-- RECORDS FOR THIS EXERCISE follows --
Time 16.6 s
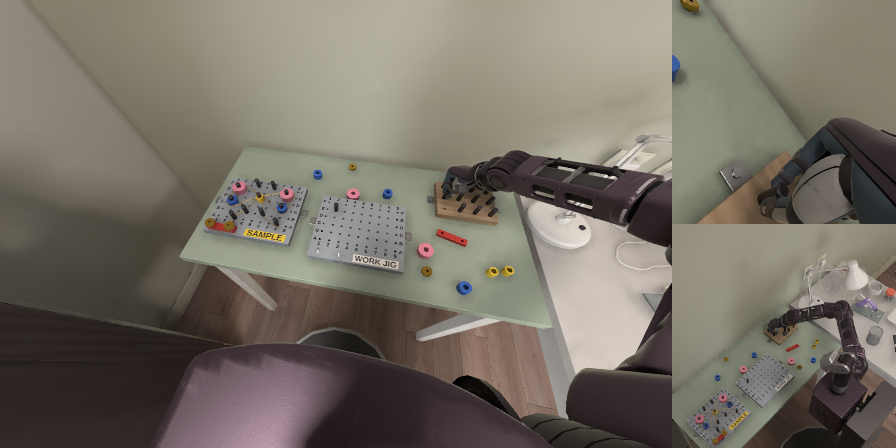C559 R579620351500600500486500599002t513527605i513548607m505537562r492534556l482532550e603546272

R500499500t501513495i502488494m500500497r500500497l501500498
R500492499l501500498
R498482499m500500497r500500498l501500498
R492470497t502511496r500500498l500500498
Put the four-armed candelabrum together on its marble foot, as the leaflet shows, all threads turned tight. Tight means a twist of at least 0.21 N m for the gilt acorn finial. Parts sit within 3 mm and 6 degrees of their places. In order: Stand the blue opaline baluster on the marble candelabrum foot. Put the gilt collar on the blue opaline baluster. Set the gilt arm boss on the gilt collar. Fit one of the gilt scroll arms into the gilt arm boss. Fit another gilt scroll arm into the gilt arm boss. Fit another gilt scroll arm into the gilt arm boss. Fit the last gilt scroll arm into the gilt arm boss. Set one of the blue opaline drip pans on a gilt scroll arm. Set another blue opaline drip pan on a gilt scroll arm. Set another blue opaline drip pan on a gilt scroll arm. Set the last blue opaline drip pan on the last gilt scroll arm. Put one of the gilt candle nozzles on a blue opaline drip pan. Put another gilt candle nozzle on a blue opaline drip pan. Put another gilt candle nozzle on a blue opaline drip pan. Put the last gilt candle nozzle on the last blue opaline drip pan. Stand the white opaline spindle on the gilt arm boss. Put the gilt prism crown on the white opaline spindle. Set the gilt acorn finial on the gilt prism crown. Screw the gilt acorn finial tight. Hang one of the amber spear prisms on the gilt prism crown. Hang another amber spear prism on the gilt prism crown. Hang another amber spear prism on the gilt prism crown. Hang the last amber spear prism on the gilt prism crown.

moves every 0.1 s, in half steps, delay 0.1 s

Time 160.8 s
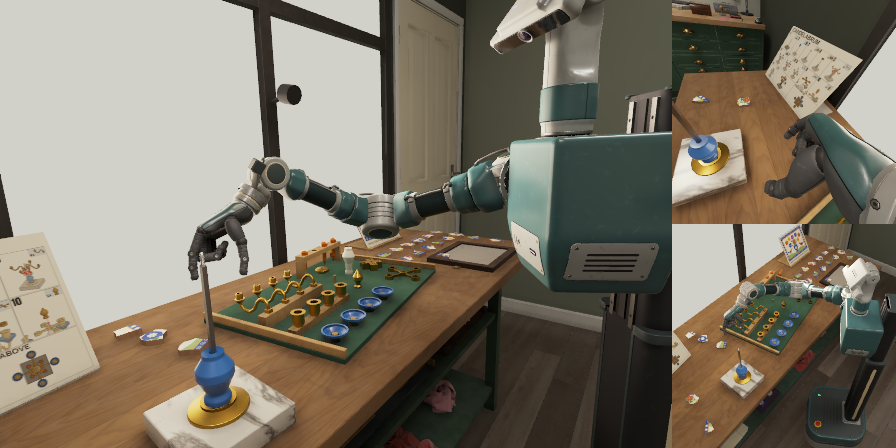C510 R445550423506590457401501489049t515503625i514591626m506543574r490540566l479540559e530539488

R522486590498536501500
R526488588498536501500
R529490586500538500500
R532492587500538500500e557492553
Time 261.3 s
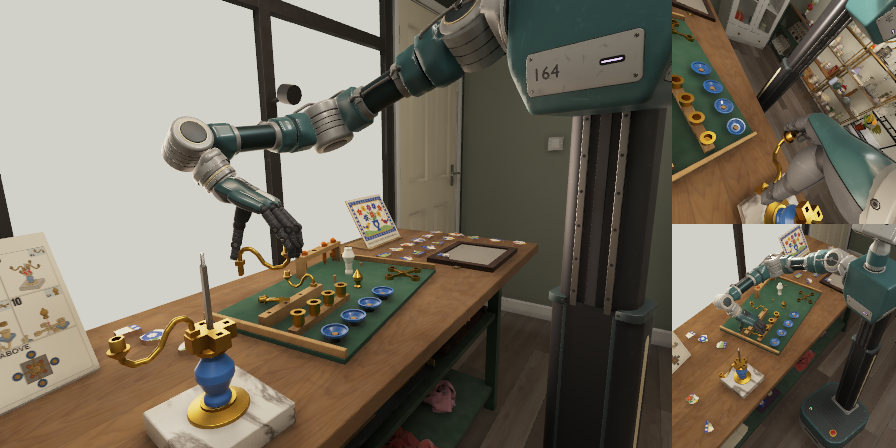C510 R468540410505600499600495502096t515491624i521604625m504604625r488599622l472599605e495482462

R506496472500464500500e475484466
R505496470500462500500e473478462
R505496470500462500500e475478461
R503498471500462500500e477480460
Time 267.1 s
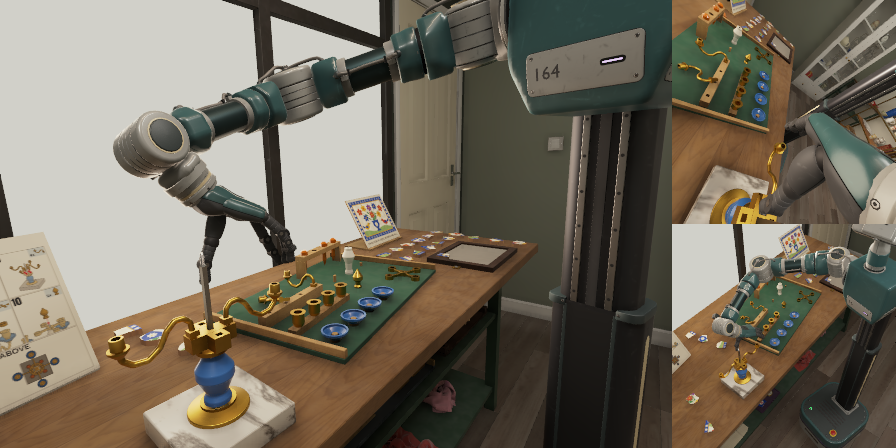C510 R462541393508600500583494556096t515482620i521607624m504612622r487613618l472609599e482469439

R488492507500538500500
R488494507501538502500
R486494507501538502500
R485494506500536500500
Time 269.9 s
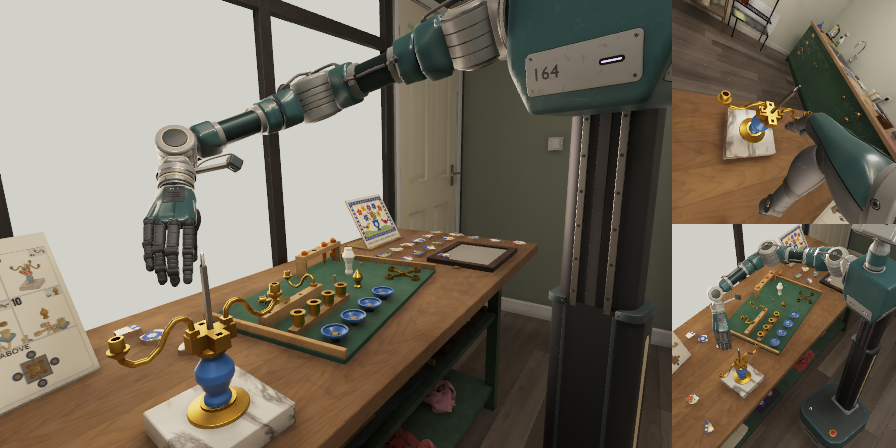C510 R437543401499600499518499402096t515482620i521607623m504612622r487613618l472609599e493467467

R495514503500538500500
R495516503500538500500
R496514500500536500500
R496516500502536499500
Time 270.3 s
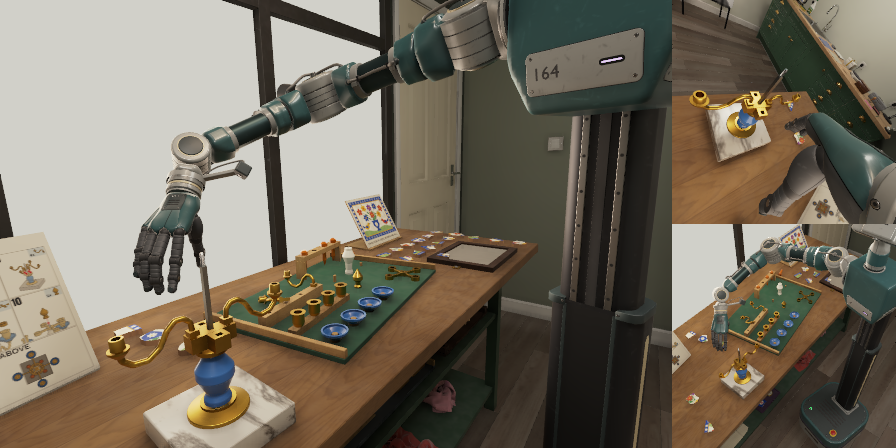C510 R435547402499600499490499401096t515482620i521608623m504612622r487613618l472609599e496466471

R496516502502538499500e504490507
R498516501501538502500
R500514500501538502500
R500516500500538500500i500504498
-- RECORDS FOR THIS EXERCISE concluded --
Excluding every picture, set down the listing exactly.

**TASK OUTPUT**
Time 16.6 s
C559 R579620351500600500486500599002t513527605i513548607m505537562r492534556l482532550e603546272

R500499500t501513495i502488494m500500497r500500497l501500498
R500492499l501500498
R498482499m500500497r500500498l501500498
R492470497t502511496r500500498l500500498
Put the four-armed candelabrum together on its marble foot, as the leaflet shows, all threads turned tight. Tight means a twist of at least 0.21 N m for the gilt acorn finial. Parts sit within 3 mm and 6 degrees of their places. In order: Stand the blue opaline baluster on the marble candelabrum foot. Put the gilt collar on the blue opaline baluster. Set the gilt arm boss on the gilt collar. Fit one of the gilt scroll arms into the gilt arm boss. Fit another gilt scroll arm into the gilt arm boss. Fit another gilt scroll arm into the gilt arm boss. Fit the last gilt scroll arm into the gilt arm boss. Set one of the blue opaline drip pans on a gilt scroll arm. Set another blue opaline drip pan on a gilt scroll arm. Set another blue opaline drip pan on a gilt scroll arm. Set the last blue opaline drip pan on the last gilt scroll arm. Put one of the gilt candle nozzles on a blue opaline drip pan. Put another gilt candle nozzle on a blue opaline drip pan. Put another gilt candle nozzle on a blue opaline drip pan. Put the last gilt candle nozzle on the last blue opaline drip pan. Stand the white opaline spindle on the gilt arm boss. Put the gilt prism crown on the white opaline spindle. Set the gilt acorn finial on the gilt prism crown. Screw the gilt acorn finial tight. Hang one of the amber spear prisms on the gilt prism crown. Hang another amber spear prism on the gilt prism crown. Hang another amber spear prism on the gilt prism crown. Hang the last amber spear prism on the gilt prism crown.

moves every 0.1 s, in half steps, delay 0.1 s

Time 160.8 s
C510 R445550423506590457401501489049t515503625i514591626m506543574r490540566l479540559e530539488

R522486590498536501500
R526488588498536501500
R529490586500538500500
R532492587500538500500e557492553
Time 261.3 s
C510 R468540410505600499600495502096t515491624i521604625m504604625r488599622l472599605e495482462

R506496472500464500500e475484466
R505496470500462500500e473478462
R505496470500462500500e475478461
R503498471500462500500e477480460
Time 267.1 s
C510 R462541393508600500583494556096t515482620i521607624m504612622r487613618l472609599e482469439

R488492507500538500500
R488494507501538502500
R486494507501538502500
R485494506500536500500
Time 269.9 s
C510 R437543401499600499518499402096t515482620i521607623m504612622r487613618l472609599e493467467

R495514503500538500500
R495516503500538500500
R496514500500536500500
R496516500502536499500
Time 270.3 s
C510 R435547402499600499490499401096t515482620i521608623m504612622r487613618l472609599e496466471

R496516502502538499500e504490507
R498516501501538502500
R500514500501538502500
R500516500500538500500i500504498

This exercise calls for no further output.